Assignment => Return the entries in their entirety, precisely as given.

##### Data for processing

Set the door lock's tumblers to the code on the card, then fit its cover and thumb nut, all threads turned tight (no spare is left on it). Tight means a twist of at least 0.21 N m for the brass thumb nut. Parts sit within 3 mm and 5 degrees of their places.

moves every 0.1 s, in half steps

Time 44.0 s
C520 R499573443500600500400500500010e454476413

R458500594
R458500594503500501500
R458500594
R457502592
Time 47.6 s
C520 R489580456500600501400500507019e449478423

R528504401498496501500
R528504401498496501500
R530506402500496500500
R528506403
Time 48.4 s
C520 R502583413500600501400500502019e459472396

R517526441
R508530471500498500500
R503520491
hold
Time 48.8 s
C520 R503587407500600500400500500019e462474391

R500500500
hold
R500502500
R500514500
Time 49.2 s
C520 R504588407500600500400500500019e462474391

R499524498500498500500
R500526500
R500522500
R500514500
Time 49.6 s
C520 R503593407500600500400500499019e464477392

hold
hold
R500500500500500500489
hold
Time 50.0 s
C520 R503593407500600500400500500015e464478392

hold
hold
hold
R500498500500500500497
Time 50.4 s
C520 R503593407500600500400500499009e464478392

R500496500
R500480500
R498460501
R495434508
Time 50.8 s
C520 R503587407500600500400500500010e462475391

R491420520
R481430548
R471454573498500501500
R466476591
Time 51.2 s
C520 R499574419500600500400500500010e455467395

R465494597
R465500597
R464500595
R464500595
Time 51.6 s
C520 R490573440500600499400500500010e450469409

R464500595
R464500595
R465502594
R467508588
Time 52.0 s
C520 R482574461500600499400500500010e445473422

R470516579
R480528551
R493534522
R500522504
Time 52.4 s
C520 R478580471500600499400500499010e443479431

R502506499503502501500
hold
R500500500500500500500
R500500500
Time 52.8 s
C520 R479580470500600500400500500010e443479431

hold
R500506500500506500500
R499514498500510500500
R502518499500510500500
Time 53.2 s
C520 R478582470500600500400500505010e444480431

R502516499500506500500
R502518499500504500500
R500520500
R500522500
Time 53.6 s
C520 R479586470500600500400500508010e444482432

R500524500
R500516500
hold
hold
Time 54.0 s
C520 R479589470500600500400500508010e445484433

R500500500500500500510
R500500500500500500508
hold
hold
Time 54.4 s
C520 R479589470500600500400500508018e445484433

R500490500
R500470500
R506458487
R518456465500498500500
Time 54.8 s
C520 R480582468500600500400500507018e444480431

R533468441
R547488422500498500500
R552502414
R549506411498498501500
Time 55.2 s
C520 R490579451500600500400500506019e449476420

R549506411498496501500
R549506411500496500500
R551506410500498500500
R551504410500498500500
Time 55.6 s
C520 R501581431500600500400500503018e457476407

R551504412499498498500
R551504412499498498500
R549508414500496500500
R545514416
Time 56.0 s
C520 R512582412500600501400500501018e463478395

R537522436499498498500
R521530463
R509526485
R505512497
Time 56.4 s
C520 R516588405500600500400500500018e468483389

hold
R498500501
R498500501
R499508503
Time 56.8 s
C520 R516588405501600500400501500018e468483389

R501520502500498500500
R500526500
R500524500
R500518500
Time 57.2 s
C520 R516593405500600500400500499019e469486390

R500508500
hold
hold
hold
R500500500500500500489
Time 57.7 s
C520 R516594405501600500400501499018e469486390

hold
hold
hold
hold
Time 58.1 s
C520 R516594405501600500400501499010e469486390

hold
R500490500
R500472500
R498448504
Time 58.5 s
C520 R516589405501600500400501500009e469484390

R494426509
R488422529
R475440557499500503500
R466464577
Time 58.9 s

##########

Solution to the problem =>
Set the door lock's tumblers to the code on the card, then fit its cover and thumb nut, all threads turned tight (no spare is left on it). Tight means a twist of at least 0.21 N m for the brass thumb nut. Parts sit within 3 mm and 5 degrees of their places.

moves every 0.1 s, in half steps

Time 44.0 s
C520 R499573443500600500400500500010e454476413

R458500594
R458500594503500501500
R458500594
R457502592
Time 47.6 s
C520 R489580456500600501400500507019e449478423

R528504401498496501500
R528504401498496501500
R530506402500496500500
R528506403
Time 48.4 s
C520 R502583413500600501400500502019e459472396

R517526441
R508530471500498500500
R503520491
hold
Time 48.8 s
C520 R503587407500600500400500500019e462474391

R500500500
hold
R500502500
R500514500
Time 49.2 s
C520 R504588407500600500400500500019e462474391

R499524498500498500500
R500526500
R500522500
R500514500
Time 49.6 s
C520 R503593407500600500400500499019e464477392

hold
hold
R500500500500500500489
hold
Time 50.0 s
C520 R503593407500600500400500500015e464478392

hold
hold
hold
R500498500500500500497
Time 50.4 s
C520 R503593407500600500400500499009e464478392

R500496500
R500480500
R498460501
R495434508
Time 50.8 s
C520 R503587407500600500400500500010e462475391

R491420520
R481430548
R471454573498500501500
R466476591
Time 51.2 s
C520 R499574419500600500400500500010e455467395

R465494597
R465500597
R464500595
R464500595
Time 51.6 s
C520 R490573440500600499400500500010e450469409

R464500595
R464500595
R465502594
R467508588
Time 52.0 s
C520 R482574461500600499400500500010e445473422

R470516579
R480528551
R493534522
R500522504
Time 52.4 s
C520 R478580471500600499400500499010e443479431

R502506499503502501500
hold
R500500500500500500500
R500500500
Time 52.8 s
C520 R479580470500600500400500500010e443479431

hold
R500506500500506500500
R499514498500510500500
R502518499500510500500
Time 53.2 s
C520 R478582470500600500400500505010e444480431

R502516499500506500500
R502518499500504500500
R500520500
R500522500
Time 53.6 s
C520 R479586470500600500400500508010e444482432

R500524500
R500516500
hold
hold
Time 54.0 s
C520 R479589470500600500400500508010e445484433

R500500500500500500510
R500500500500500500508
hold
hold
Time 54.4 s
C520 R479589470500600500400500508018e445484433

R500490500
R500470500
R506458487
R518456465500498500500
Time 54.8 s
C520 R480582468500600500400500507018e444480431

R533468441
R547488422500498500500
R552502414
R549506411498498501500
Time 55.2 s
C520 R490579451500600500400500506019e449476420

R549506411498496501500
R549506411500496500500
R551506410500498500500
R551504410500498500500
Time 55.6 s
C520 R501581431500600500400500503018e457476407

R551504412499498498500
R551504412499498498500
R549508414500496500500
R545514416
Time 56.0 s
C520 R512582412500600501400500501018e463478395

R537522436499498498500
R521530463
R509526485
R505512497
Time 56.4 s
C520 R516588405500600500400500500018e468483389

hold
R498500501
R498500501
R499508503
Time 56.8 s
C520 R516588405501600500400501500018e468483389

R501520502500498500500
R500526500
R500524500
R500518500
Time 57.2 s
C520 R516593405500600500400500499019e469486390

R500508500
hold
hold
hold
R500500500500500500489
Time 57.7 s
C520 R516594405501600500400501499018e469486390

hold
hold
hold
hold
Time 58.1 s
C520 R516594405501600500400501499010e469486390

hold
R500490500
R500472500
R498448504
Time 58.5 s
C520 R516589405501600500400501500009e469484390

R494426509
R488422529
R475440557499500503500
R466464577
Time 58.9 s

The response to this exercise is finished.